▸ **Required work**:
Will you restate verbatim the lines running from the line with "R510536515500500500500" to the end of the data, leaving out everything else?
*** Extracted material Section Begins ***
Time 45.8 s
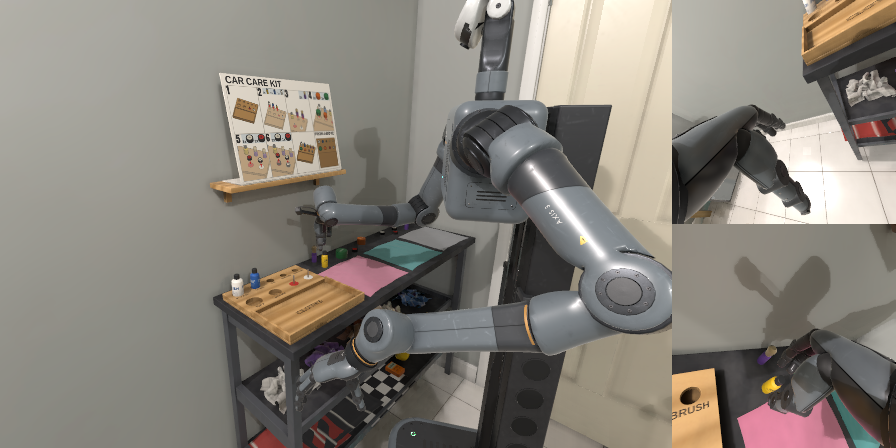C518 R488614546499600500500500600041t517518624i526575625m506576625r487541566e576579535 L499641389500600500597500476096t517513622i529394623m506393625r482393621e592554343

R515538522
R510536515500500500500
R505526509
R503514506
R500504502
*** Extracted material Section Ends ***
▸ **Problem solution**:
R510536515500500500500
R505526509
R503514506
R500504502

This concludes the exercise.